Now the plot above shows 4 clusters. We know the clusters but now let’s feed the data to k-means and check out its performance and how it clusters the data.

km.out<-kmeans(x,4,nstart=15)
km.out

## K-means clustering with 4 clusters of sizes 20, 20, 32, 28
## 
## Cluster means:
##        [,1]      [,2]
## 1  2.867030  1.432841
## 2  2.785733 -1.695050
## 3 -6.216403  2.257261
## 4 -3.400747  4.507759
## 
## Clustering vector:
##   [1] 3 2 4 3 1 3 1 4 2 1 2 4 1 1 3 3 3 3 4 2 3 2 2 2 3 2 2 3 3 4 2 2 3 2 4
##  [36] 3 3 3 4 3 2 1 1 4 2 4 3 1 1 4 4 1 3 4 4 2 3 4 1 2 1 4 3 4 1 1 3 4 1 3
##  [71] 3 3 3 3 4 3 3 1 4 3 4 2 3 4 4 4 4 2 2 1 1 4 3 3 1 4 1 4 2 4
## 
## Within cluster sum of squares by cluster:
## [1] 27.86071 31.82209 46.20229 56.64773
##  (between_SS / total_SS =  92.5 %)
## 
## Available components:
## 
## [1] "cluster"      "centers"      "totss"        "withinss"    
## [5] "tot.withinss" "betweenss"    "size"         "iter"        
## [9] "ifault"

Let’s plot the clusters made by K-means algorithm.
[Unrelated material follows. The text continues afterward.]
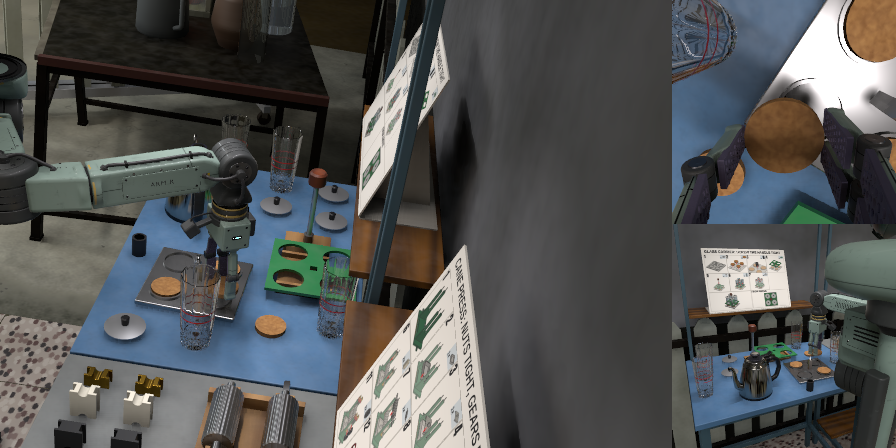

plot(x,col=km.out$cluster,cex=2,pch=1,lwd=2)
points(x,col=which,pch=19)
points(x,col=c(4,3,2,1)[which],pch=19)

Now the inner circles represent the actual cluster assignments , whereas the outer circles represent the cluster assignments by K-means algorithm. So we can easily notice the mismatches.

Conclusion

So this was a small article and tutorial on how to implement K-means clustering in R. K-means clustering is a nice method to cluster numeric data. The only drawback is we need some domain knowledge to tell the algorithm about the number fo clusters we want a-priori. Secondly, K-means is suited only for data which is normally distributed or either standardized. So scaling of variables actually matter a lot in K-means clustering.